La liberación en menos de 24 horas del motochorro que asaltó a las turistas griegas reflotó las críticas a la Justicia respecto a la denominada «puerta giratoria». En medio de este panorama, el oficialismo impulsa dos iniciativas para limitar las excarcelaciones y condenar a los delincuentes en tiempo récord.

Una de ellas es impulsada por el Ministerio de Seguridad y prevé la reforma en tres artículos (316, 317 y 318) del Código Procesal Penal, que determinan las condiciones para las excarcelaciones y la exenciones de prisión, facultad exclusiva que tienen los jueces.

La otra es un proyecto de ley que presentó el diputado radical Luis Petri, vicepresidente 2° de la Cámara baja, para modificar el Código Penal e incrementar las penas, elevando los mínimos a 4 años, de forma tal de impedir las excarcelaciones y principalmente la posibilidad de que los delincuentes se puedan someter a la suspensión del juicio a prueba (probation).

En febrero, la Procuración General de la Nación ordenó a los fiscales limitar los beneficios que pueden obtener quienes cometen determinada clase de delitos públicos, como los robos callejeros.
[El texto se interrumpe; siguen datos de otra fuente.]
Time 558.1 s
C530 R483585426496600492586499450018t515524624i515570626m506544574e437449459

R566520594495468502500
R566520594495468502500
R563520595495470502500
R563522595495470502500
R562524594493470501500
Mediante la resolución 13/2019, el procurador Eduardo Casal instruyó a los funcionarios judiciales a su cargo que al momento de expedirse sobre «la procedencia de la suspensión del proceso a prueba, ponderen las circunstancias concretas del hecho» para actuar «en defensa de la legalidad y los intereses generales de la sociedad».

La ministra de Seguridad de la Nación, Patricia Bullrich, reconoció que se está trabajando para realizar dichas modificaciones y «tener una mirada más restrictiva respecto de las excarcelaciones». En declaraciones a radio Mitre, la funcionaria advirtió que «la Argentina tiene causales de excarcelación muy amplias. Y si bien hemos mejorado mucho porque cuando hay flagrancia el delito es juzgado, las causales de excarcelación hay que restringirlas más a los delitos de violencia que generan conmoción social».

La funcionaria recordó cuando se discutió en el Congreso de la Nación el Código Procesal Penal que empezó a regir hace poco, «el kirchnerismo tenía la mirada de excarcelar todo». «Se votó una mirada de las excarcelaciones absolutamente a favor del delincuente y no de las víctimas y la sociedad», enfatizó.

Bullrich destacó que cuando asumieron el Gobierno se hicieron pequeños cambios pero «no había votos para esto». Por eso, reiteró que «es importante insistir en que no puede haber excarcelaciones automáticas para todos los casos».

Entre los cambios que impulsan, la ministra pidió también desformalizar la justicia y puso como ejemplo el caso del matrimonio griego. «Los turistas no habían hecho la denuncia pero había delito. Además se sumó otra mujer a la que también había asaltado el mismo sujeto. Nosotros proponemos que la reiteración de delitos, aunque no haya condena, implique una conducta distinta para el juez en su valoración y no los deje libres».

«Hay herramientas para hacer una consideración menos lineal de lo que está pasando y ponerse del lado de la víctima. Es necesario generar un cambio en nuestras cabezas, en nuestra cultura, que nos lleven a poner como objetivo la defensa de la sociedad y de la víctima y no de los delincuentes», concluyó Bullrich.

El proyecto de Petri propone también incorporar al artículo 163 del Código Penal (con penas de uno a seis años) la tipificación del «motochorro» como: «Cuando el hurto se cometiere utilizando una motocicleta, automotor u otra vehículo».

Además, incluye la inhabilitación especial de hasta 10 años y en caso de ser reincidentes perpetua para conducir vehículo motorizados. Según datos oficiales revelados por el legislador, casi en un 99% de los casos se utilizan motos robadas y cuando son aprehendidos a los delincuentes se los termina juzgando por el delito de encubrimiento. Por eso, también se propone incrementar las penas en ese tipo de delitos además de desalentar que se roben motos.